The rainfall early warning model is mainly based on historical cases with records of rainfall history and landslide-related information, and establishes a relationship model between landslides and rainfall by statistically analyzing the effects of rainfall duration, rainfall amount, intensity and rainfall type on landslides. The Three Gorges Reservoir area is rich in rainfall data, but it is a vast area, and the rainfall and geomorphological conditions in a large spatial area are complex and diverse, and the rainfall type landslides are affected by rainfall conditions, slope topography and geological conditions, and it is difficult to fully quantify and analyze the rainfall warning thresholds. For the rainfall threshold model of landslides in large space area, combined with the characteristics of rainfall-type landslides, historical rainfall conditions, etc., it can be refined regional division, such as damage mode, slope structure, slope morphology, and systematically carry out the refined warning threshold analysis of landslides with different development characteristics, which can better warn rainfall-type landslides in the region, and no longer confined to the regional macroscopic rainfall thresholds for early warning.

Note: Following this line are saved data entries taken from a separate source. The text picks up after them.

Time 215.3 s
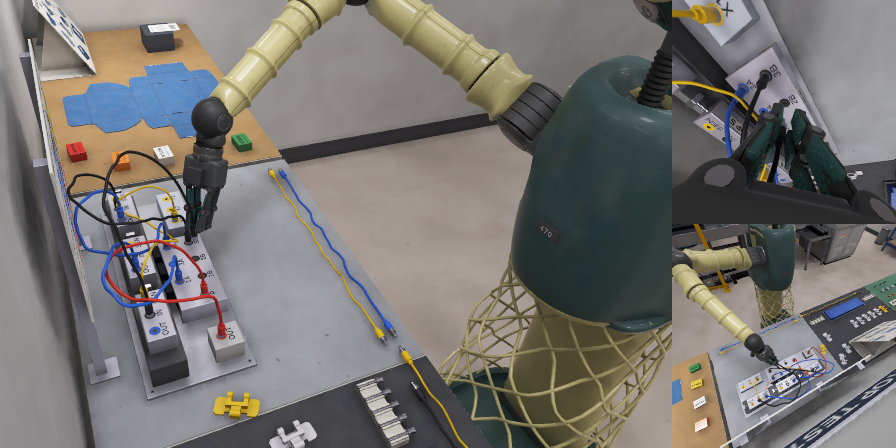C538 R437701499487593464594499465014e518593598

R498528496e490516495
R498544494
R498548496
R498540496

Although the rainfall early warning model developed in this study has demonstrated considerable effectiveness in predicting creep-type landslides in Zigui County, several limitations remain:

  1. (1)

    Limited explanatory capacity: Statistical analysis indicates that the model accounts for only about 30–40% of the variance in the landslide displacement ratio. While rainfall serves as a significant triggering factor, landslide deformation is also influenced by multiple interacting factors, including reservoir water level fluctuations, geomechanical properties of rock and soil masses, and geological structure.

  2. (2)

    Dependence on high-density professional monitoring: Both the development and validation of the model rely on data from densely deployed GPS monitoring stations within the study area. Such monitoring networks may be difficult to replicate in other regions, thereby constraining the model’s direct transferability.

  3. (3)

    Lack of external validation: Validation of the model has been confined to Zigui County; its performance has not been tested in regions with differing geological or climatic conditions. Consequently, the generalizability of the model remains uncertain.

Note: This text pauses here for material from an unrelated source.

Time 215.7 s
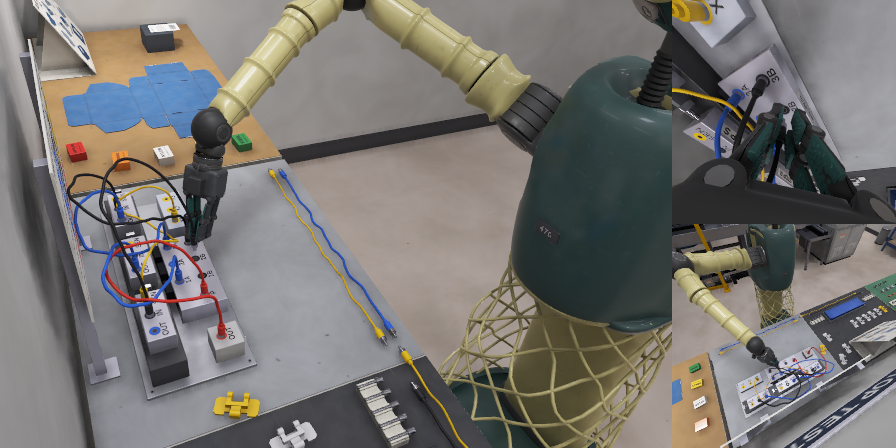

Future research should integrate multi-source data (e.g., InSAR, rainfall forecasts, hydrological monitoring) to explore multi-factor coupled early warning models. Validation efforts should also be extended to broader geographic contexts to enhance the model’s applicability and robustness.

Conclusion

This study focused on creeping landslides in Zigui County within the Three Gorges Reservoir area and proposed a rainfall warning method based on a displacement ratio model. The main conclusions are as follows:

  1. (1)

    The displacement ratio (displacement/landslide length) was introduced as a deformation indicator, effectively eliminating the influence of landslide scale and endowing the model with potential for cross-regional comparison.

  2. (2)

    Based on correlation analysis and numerical simulation, cumulative rainfall was identified as the core warning variable, and time-phased exponential response models were established for different periods (May, June–August, and September). The models explain approximately 30–40% of the displacement variation, reflecting the contribution of rainfall as the main controlling factor.

  3. (3)

    Four-level warning thresholds (78.3 mm, 160.1 mm, and 196.6 mm) were determined, establishing a five-level warning system. Validation using three landslide events in 2021 showed that the model successfully issued warnings for all incidents (100% recall), albeit with an 8% false alarm rate, indicating that the model is conservative yet practically valuable.

  4. (4)

    The model relies on high-density GPS monitoring data and has only been validated in this region; its extrapolation to other areas requires adaptive modifications based on local geological conditions. Future research should incorporate multi-source data and explore multi-factor coupled warning models to improve prediction accuracy and generalization capability.